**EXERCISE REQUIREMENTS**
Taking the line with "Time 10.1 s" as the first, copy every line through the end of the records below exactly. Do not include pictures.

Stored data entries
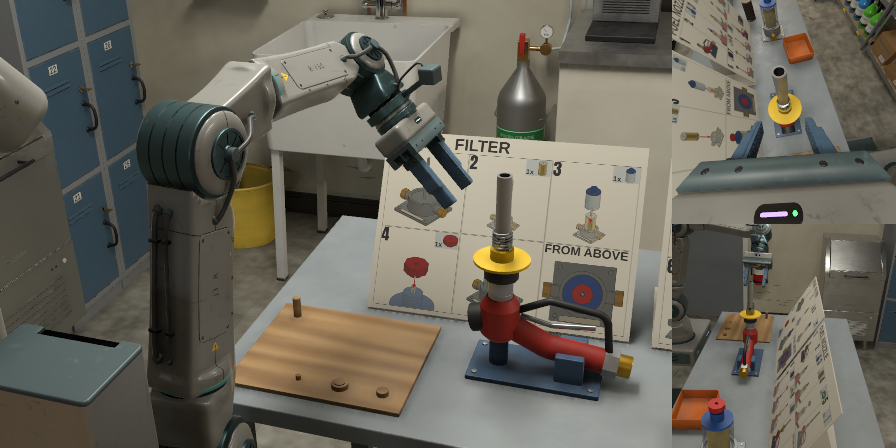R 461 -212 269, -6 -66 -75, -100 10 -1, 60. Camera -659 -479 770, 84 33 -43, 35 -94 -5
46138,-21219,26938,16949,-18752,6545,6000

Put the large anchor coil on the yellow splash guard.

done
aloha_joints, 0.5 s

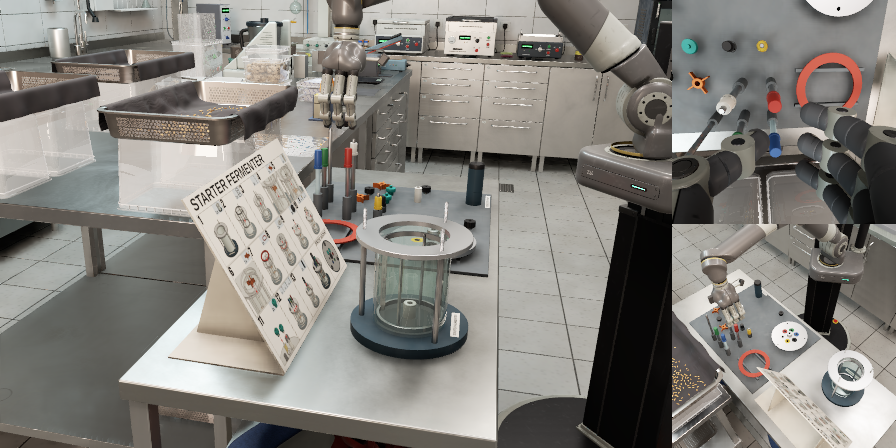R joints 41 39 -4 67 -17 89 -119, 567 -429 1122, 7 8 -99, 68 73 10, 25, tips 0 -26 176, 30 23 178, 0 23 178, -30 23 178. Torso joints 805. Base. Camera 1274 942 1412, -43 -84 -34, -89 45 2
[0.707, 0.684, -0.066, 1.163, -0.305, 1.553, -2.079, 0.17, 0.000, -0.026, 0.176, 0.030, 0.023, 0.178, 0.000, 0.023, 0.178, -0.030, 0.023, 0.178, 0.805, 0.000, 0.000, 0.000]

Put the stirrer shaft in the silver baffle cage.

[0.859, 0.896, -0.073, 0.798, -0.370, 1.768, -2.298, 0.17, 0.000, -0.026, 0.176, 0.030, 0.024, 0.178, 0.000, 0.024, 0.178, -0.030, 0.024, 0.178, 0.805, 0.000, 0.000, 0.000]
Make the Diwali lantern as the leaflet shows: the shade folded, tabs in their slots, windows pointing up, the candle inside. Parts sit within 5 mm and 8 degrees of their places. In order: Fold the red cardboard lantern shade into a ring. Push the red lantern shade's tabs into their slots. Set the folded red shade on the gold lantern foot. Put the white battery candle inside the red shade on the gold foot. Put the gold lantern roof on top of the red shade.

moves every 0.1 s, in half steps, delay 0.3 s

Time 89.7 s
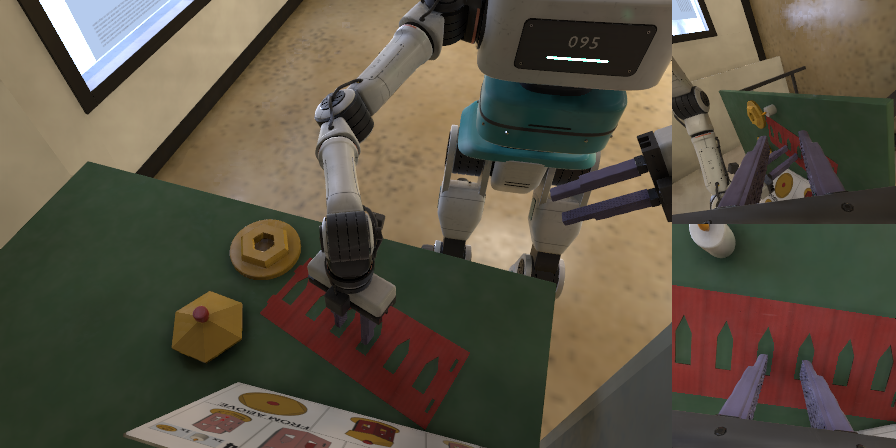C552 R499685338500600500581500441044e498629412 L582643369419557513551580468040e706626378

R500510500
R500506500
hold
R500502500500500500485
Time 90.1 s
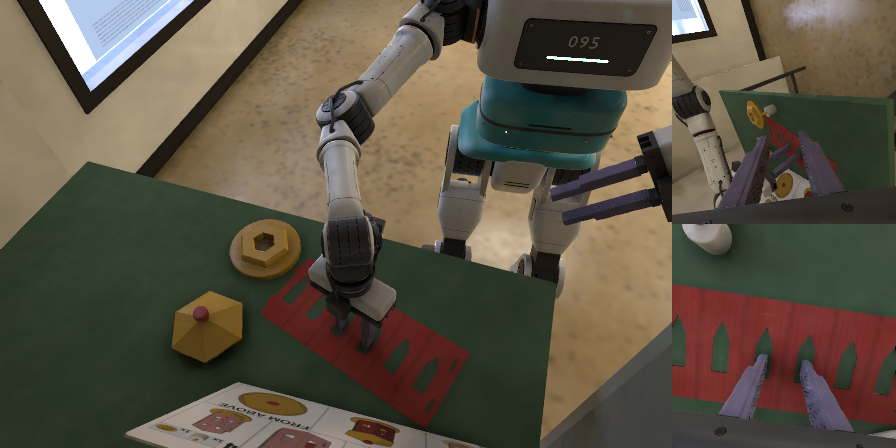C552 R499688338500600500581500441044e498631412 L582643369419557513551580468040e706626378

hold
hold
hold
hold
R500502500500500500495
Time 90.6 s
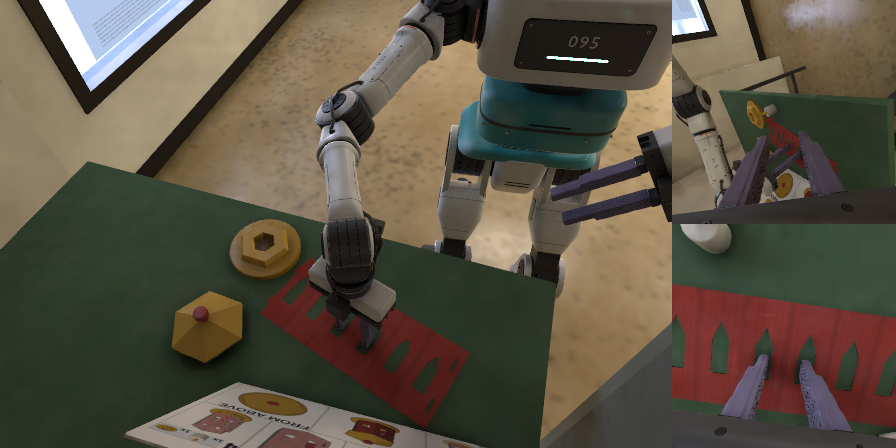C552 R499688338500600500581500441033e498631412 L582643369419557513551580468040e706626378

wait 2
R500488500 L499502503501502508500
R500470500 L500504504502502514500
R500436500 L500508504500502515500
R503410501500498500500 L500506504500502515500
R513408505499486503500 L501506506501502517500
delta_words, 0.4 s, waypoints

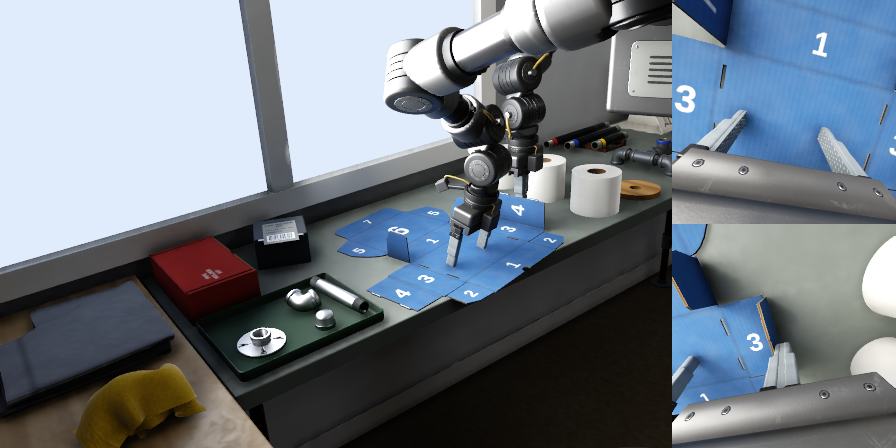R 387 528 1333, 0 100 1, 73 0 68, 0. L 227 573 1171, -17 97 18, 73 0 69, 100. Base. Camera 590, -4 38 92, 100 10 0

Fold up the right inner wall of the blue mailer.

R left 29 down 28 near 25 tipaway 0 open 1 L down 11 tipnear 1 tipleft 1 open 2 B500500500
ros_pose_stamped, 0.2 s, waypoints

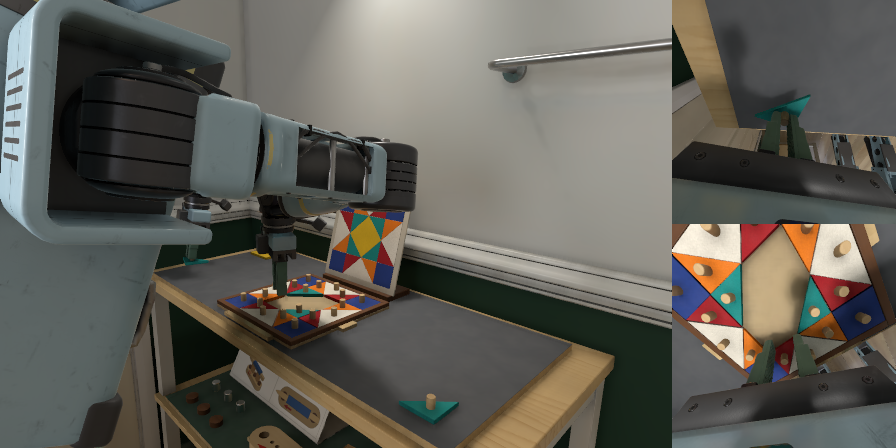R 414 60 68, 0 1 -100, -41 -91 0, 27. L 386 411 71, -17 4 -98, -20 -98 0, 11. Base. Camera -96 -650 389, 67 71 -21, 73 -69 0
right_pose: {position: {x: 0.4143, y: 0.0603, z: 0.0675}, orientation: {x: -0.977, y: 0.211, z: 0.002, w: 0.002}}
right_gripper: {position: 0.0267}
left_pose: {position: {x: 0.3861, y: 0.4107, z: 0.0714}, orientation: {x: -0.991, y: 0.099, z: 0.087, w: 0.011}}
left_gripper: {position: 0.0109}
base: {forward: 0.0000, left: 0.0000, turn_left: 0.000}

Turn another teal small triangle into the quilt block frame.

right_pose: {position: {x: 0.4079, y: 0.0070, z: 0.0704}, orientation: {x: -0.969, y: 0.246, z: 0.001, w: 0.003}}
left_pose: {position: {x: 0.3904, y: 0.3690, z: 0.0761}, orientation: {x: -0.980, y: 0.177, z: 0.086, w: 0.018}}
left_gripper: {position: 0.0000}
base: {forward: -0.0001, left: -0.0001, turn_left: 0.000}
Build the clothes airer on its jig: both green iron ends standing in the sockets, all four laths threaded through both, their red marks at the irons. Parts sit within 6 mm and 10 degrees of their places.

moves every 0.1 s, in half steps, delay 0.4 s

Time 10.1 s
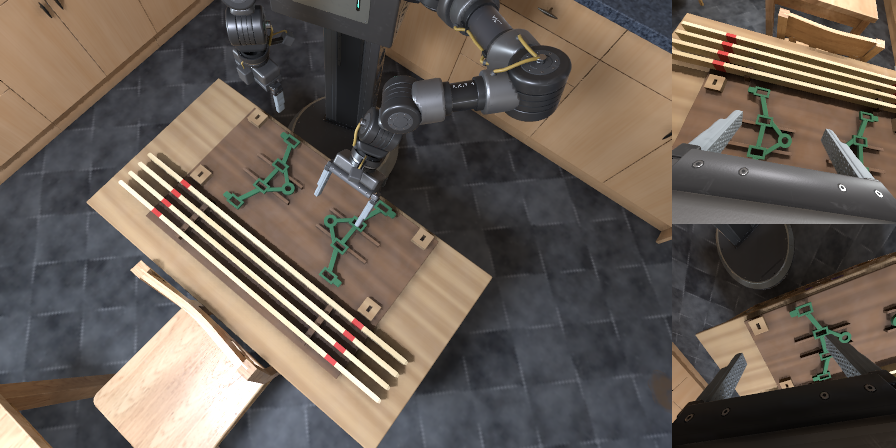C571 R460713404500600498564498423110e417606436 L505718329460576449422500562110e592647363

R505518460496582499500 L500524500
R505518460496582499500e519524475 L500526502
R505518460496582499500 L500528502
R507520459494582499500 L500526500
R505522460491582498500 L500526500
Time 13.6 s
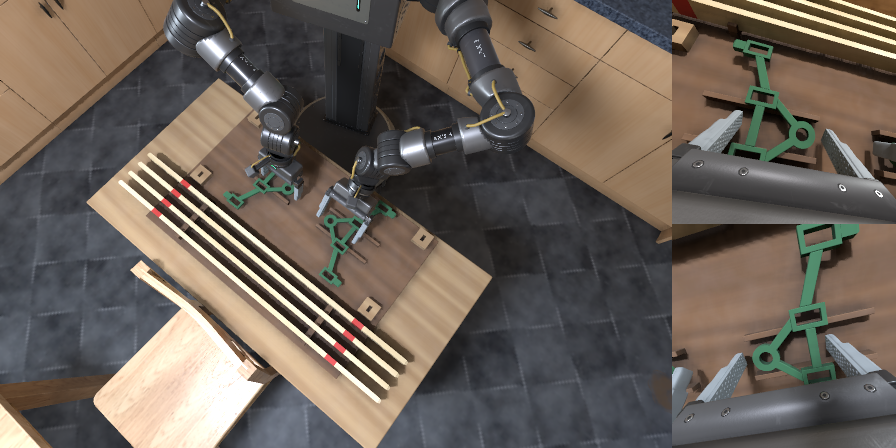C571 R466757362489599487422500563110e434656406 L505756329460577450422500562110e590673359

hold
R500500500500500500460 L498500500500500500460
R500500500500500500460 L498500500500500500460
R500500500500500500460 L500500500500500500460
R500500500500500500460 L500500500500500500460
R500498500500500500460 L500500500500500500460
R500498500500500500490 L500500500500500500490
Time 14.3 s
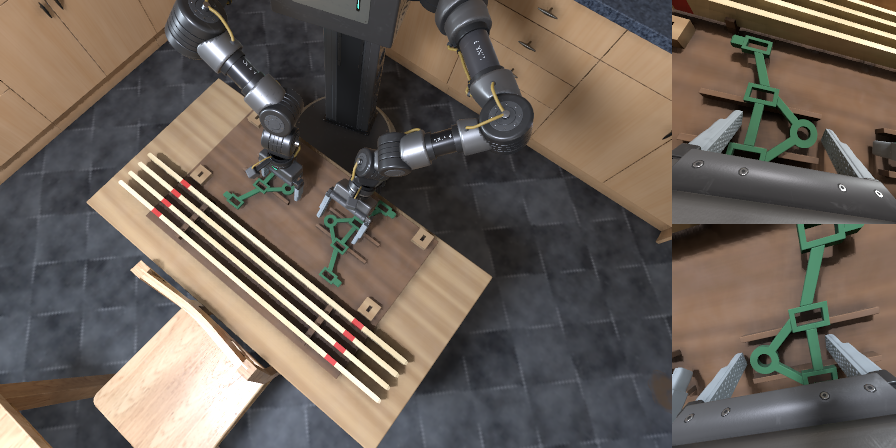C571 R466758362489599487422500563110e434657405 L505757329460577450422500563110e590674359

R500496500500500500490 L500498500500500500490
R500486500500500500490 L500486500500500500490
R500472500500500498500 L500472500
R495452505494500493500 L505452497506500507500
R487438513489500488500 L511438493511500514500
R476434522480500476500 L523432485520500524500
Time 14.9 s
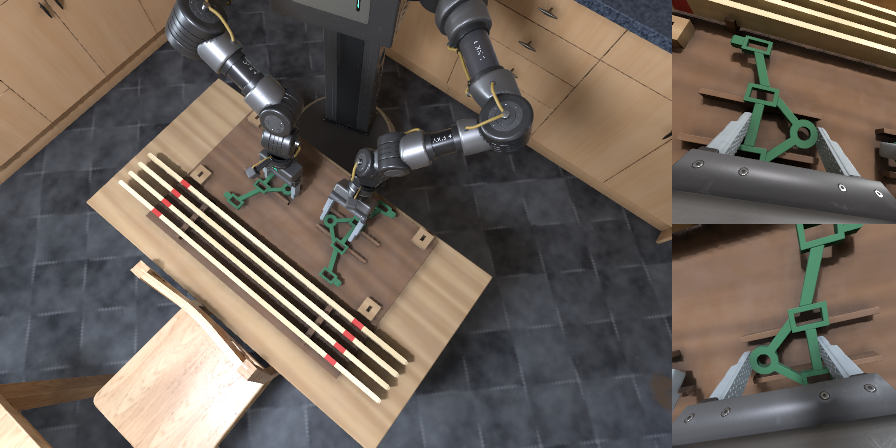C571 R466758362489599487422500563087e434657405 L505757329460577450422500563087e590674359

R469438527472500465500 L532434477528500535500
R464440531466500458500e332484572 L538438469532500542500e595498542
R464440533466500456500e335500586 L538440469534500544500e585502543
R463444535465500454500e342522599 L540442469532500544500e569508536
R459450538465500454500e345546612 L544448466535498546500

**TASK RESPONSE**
Time 10.1 s
C571 R460713404500600498564498423110e417606436 L505718329460576449422500562110e592647363

R505518460496582499500 L500524500
R505518460496582499500e519524475 L500526502
R505518460496582499500 L500528502
R507520459494582499500 L500526500
R505522460491582498500 L500526500
Time 13.6 s
C571 R466757362489599487422500563110e434656406 L505756329460577450422500562110e590673359

hold
R500500500500500500460 L498500500500500500460
R500500500500500500460 L498500500500500500460
R500500500500500500460 L500500500500500500460
R500500500500500500460 L500500500500500500460
R500498500500500500460 L500500500500500500460
R500498500500500500490 L500500500500500500490
Time 14.3 s
C571 R466758362489599487422500563110e434657405 L505757329460577450422500563110e590674359

R500496500500500500490 L500498500500500500490
R500486500500500500490 L500486500500500500490
R500472500500500498500 L500472500
R495452505494500493500 L505452497506500507500
R487438513489500488500 L511438493511500514500
R476434522480500476500 L523432485520500524500
Time 14.9 s
C571 R466758362489599487422500563087e434657405 L505757329460577450422500563087e590674359

R469438527472500465500 L532434477528500535500
R464440531466500458500e332484572 L538438469532500542500e595498542
R464440533466500456500e335500586 L538440469534500544500e585502543
R463444535465500454500e342522599 L540442469532500544500e569508536
R459450538465500454500e345546612 L544448466535498546500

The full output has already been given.